Thursday, December 9, 2010

Prophetic Voices: Dominican Republic

Today’s Episcopal News Service report from the Episcopal Climate Justice Gathering in the Dominican Republic focuses on the effects of climate change on the host country itself. The Diocese of the Dominican Republic  is one of our companion dioceses, which brings all of this closer to home for Nebraska Episcopalians.

Silvio Minier, who works for Oxfam in Santo Domingo, presented an overview of the local effects of climate change to the conference. The core of the justice concerns are evident in this paragraph of the ENS report:

"The Dominican Republic is the eighth country in the world that will be most affected by climate change," Minier said, adding that governments are not doing anything, and that the local environmental council has studied climate change's effects on the coast and tourism, but not on poor people and agriculture.

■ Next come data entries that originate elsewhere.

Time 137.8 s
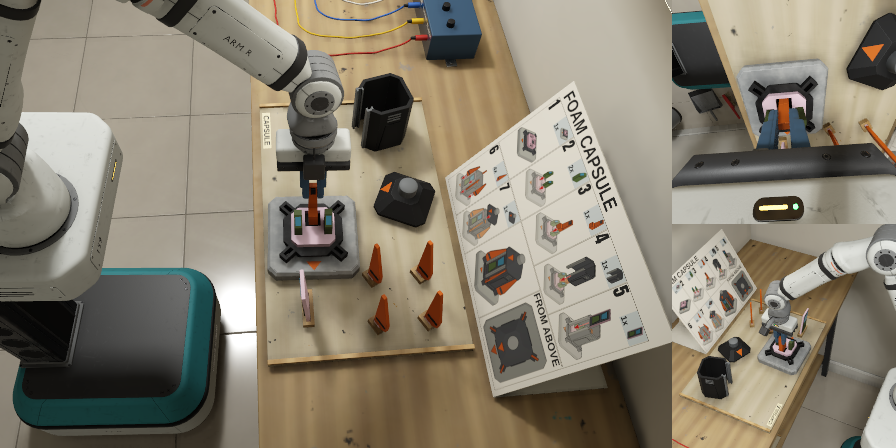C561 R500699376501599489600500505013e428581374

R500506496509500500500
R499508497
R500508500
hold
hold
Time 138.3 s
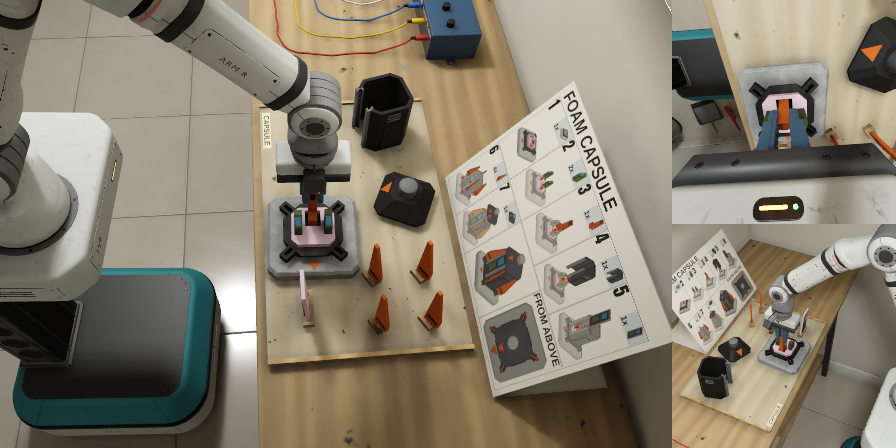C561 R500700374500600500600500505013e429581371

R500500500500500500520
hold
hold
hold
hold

Lynette Wilson’s story for the Episcopal News Service, “Deforestation, intensive storms and floods show effects of climate change in Dominican Republic” can help us understand some of the challenges faced by the Diocese of the Dominican Republic. One way we can support our friends there is to pray and advocate for strong climate legislation and action in our own country, and for meaningful progress on a climate treaty as negotiations continue this week in Cancun.

Prophetic Voices for Environmental Justice

Advent 3A

According to yesterday’s Episcopal News Service release  about the Episcopal Climate Justice Gathering in the Dominican Republic this week (see Climate Conferences and the Church), the participants in the gathering came to a consensus that “now is the time for the church to reclaim and fortify its prophetic voice.” 

The voices of the prophets are a constant voice in our lectionary readings during Advent. In this Sunday’s reading (Isaiah 35:1-10), Isaiah connects justice and healing for the people with renewal and healing of the land. While the desert blooms and springs of water appear where there was parched land, the lame “leap like deer” and the “ransomed of the Lord” return to Zion.

Renewal of the land and renewal of the people are linked throughout Isaiah and many of the prophets. Care for the environment is not an isolated concern for the church; it is linked both in our tradition and in very real ways in our world with justice and well-being for people.

The focus of this week’s gathering in the Dominican Republic is climate justice, looking at the intersection between poverty and climate change. This blog and many others have highlighted the ways in which climate change, while eventually having huge effects on everyone on this planet, generally impacts the poorest people in the world first and worst. Rising sea levels, disappearing glaciers that served as water sources, and changes in conditions for agriculture and fishing all affect people who live along the margins both physically and economically in our global economy, people who live in the vulnerable low-lying areas where rich people don’t build their houses, people whose livelihoods depend on subsistence farming or fishing.

Environmental justice is at the heart of creation care; it connects directly to the promises of our baptismal covenant and to Jesus’ command to love our neighbors. Humans don’t live in isolation from other living things; wherever humans have caused harm to the rest of creation, the effects of that harm will eventually be experienced by humans. And sometimes issues that seem to be local and separate from justice issues for poor or marginalized people have a fairly direct connection.

In Nebraska, there has been much concern about the long-term effects of the proposed Keystone XL pipeline on the fragile Sandhills ecosystem and the Ogallala aquifer. If the pipeline is built and if there is a break in the line, people in Nebraska will be affected, and that is a very important concern. But right now, native peoples in Canada are feeling the effects of the extraction of oil from the land. At a press conference today the results of a new research report documenting the impact of contaminants and reduced water flow on the Athabasca River will be discussed; the changes in the river impact the rights by treaty of native people along the river to hunt, fish, and trap.

In this Sunday’s Gospel lesson (Matthew 11:2-11) Jesus asks “What did you come out into the wilderness to look at?..A reed shaken by the wind?...Someone dressed in soft robes?”, then answers that they came to see a prophet “and more than a prophet”. The one coming is more than a prophet, but speaks with a prophet’s voice for all people. Those who choose to follow Jesus choose to stand in the tradition of the prophets. We should expect to hear the church's prophetic voice whenever and wherever there is damage to the earth and harm done to God’s children.